For many law students, their legal education is not exactly what they had once pictured. Every year, bright-eyed 1Ls across the nation enter law school in hopes of becoming equipped to help others and ensure justice is served. Unfortunately, most first-year law students are given endless amounts of case law, judicial opinions, and develop ability to analyze with agonizing detail. While analysis is vital, legal analysis is only one small component of what being a lawyer is all about. The Carnegie Foundation Report reveals that most students agree this “training sometimes seems distant from the goal of learning how to talk to clients and other lawyers, understand their problems, and generate and implement useful solutions.”
According to the Report, law schools have been using the same evaluative tools for generations. These evaluative tools include single-essay exams at the end of a semester, the results of which are used to rank students. While these tools are helpful in developing legal analysis skills, they do not provide the necessary feedback for students to improve on fundamental skills.
Over the past few decades, law schools have attempted to address this problem by providing students with the opportunity to participate in clinical programs and externships. Campbell Law School, for example, offers its students a chance to participate in the Juvenile Justice Project and the Senior Law Clinic. Each clinic lasts an entire semester and allows students to gain hands-on experience in providing consultations and legal services to clients. Students learn the importance of forming relationships with their clients and are able to see first-hand that being a successful lawyer requires more than legal analysis and litigation skills. The externship program allows students to work at places such as a District Attorney’s Office or the North Carolina Supreme Court, where they can see every aspect of a trial, from meeting a witness or a client for the first time, to appearing before a judge and a jury.

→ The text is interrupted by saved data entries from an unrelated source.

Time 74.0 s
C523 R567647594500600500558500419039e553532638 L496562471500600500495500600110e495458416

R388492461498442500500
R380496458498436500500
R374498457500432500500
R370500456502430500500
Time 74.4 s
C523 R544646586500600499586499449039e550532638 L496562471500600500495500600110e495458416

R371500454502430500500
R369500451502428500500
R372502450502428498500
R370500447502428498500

These programs take students out of the classroom and put them into the practice of law, giving them the opportunity to learn early on that lawyering skills simply are not sufficient. They learn to work with others to meet a common goal. They learn to get to know their clients and truly take an interest in client problems. They are able to see that the law does not come merely from a book—it involves interacting with others on many different levels whether in the courtroom, over lunch, or via e-mail.
So what can new attorneys expect as they begin their careers? When they are sworn in, what are they promising to their future clients? Ideally, they will put to good use their three years of education, but the reality is that much of what will be expected of these new lawyers will be skills they have likely not been taught. Schools can help eliminate this problem by implementing more programs that give students hands-on experience and go beyond how to analyze a court opinion, ace a multiple choice or essay exam, or litigate in a mock trial. These skills are vital and will always be necessary in the practice of law, but as times change, other skills become equally as important.

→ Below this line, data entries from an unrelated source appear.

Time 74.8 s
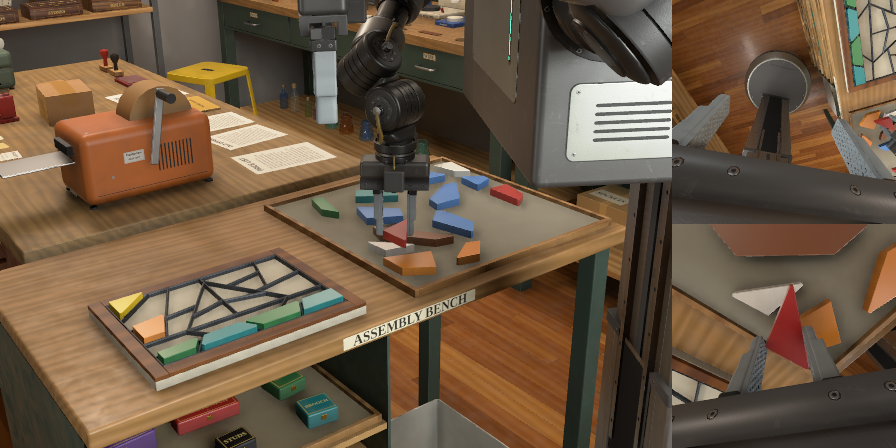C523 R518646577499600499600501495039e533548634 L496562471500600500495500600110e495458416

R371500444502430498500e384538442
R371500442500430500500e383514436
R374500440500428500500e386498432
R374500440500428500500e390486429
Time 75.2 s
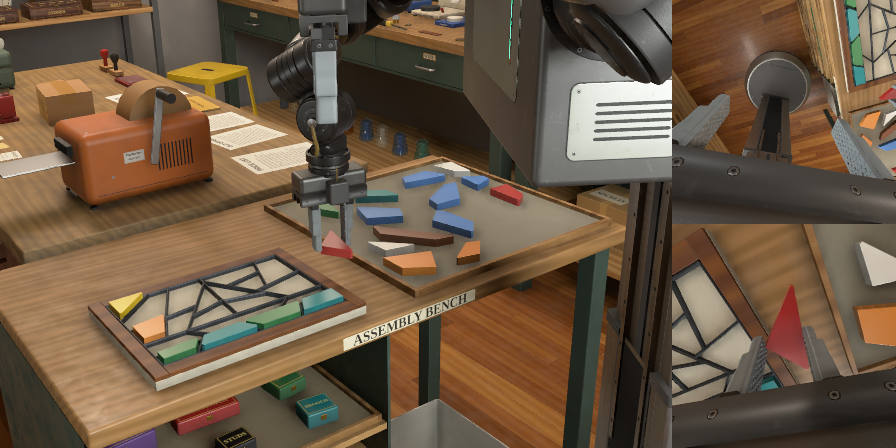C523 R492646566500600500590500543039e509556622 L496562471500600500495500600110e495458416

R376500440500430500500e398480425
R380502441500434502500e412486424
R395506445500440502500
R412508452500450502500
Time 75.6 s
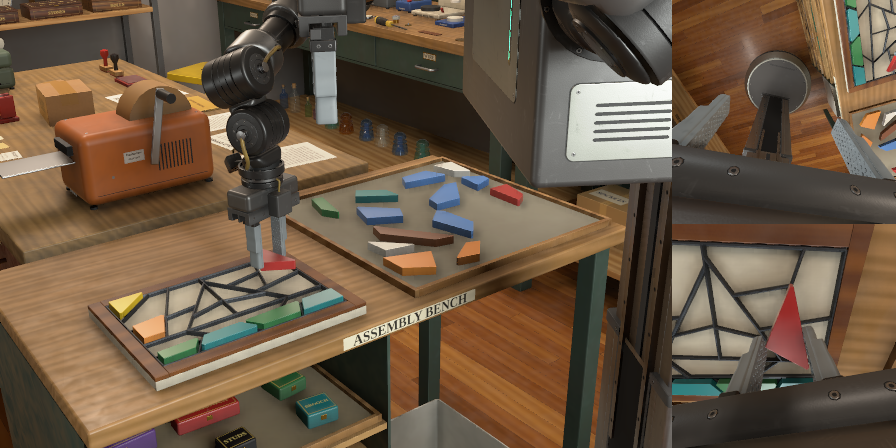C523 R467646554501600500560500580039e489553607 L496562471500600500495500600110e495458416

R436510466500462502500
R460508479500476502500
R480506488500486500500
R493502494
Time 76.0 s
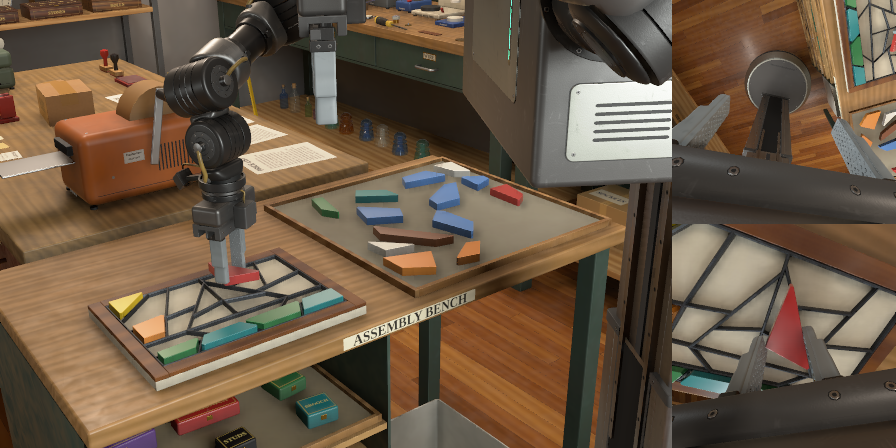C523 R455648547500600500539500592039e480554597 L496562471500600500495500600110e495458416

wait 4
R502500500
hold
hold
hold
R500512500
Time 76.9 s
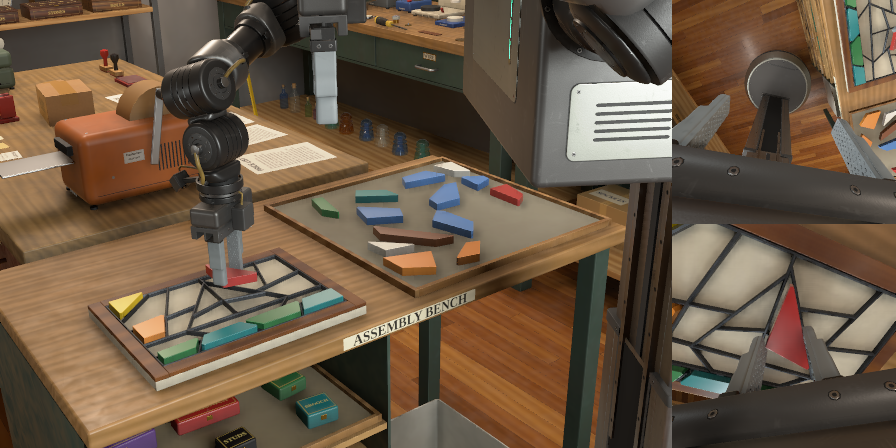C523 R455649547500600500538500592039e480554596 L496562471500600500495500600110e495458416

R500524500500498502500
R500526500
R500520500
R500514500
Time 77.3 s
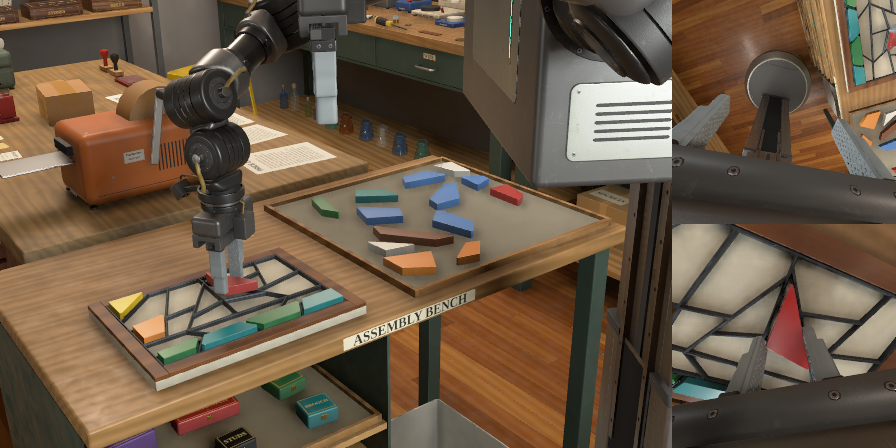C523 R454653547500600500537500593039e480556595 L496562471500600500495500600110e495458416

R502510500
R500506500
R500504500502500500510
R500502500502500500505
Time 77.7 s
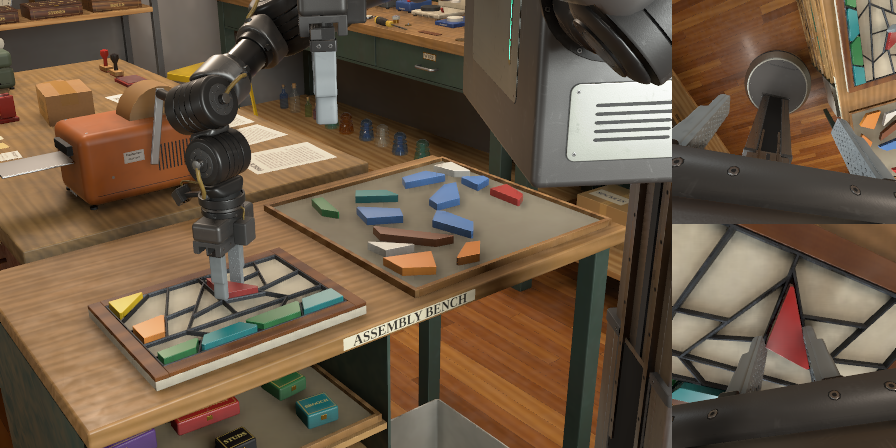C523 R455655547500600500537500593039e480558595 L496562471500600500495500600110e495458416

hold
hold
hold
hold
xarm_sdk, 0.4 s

The definition of a lawyer is constantly changing, and when we are sworn in we take an oath to practice to the best of our knowledge and ability. This means lawyering skills are absolutely not enough. If new attorneys, and veteran attorneys, take what they learn in the classroom and add those valuable skills to what is now required of lawyers in the 21st century, there will be a substantial change in the legal profession—a change that will benefit the legal community and more importantly, those whom we seek to help.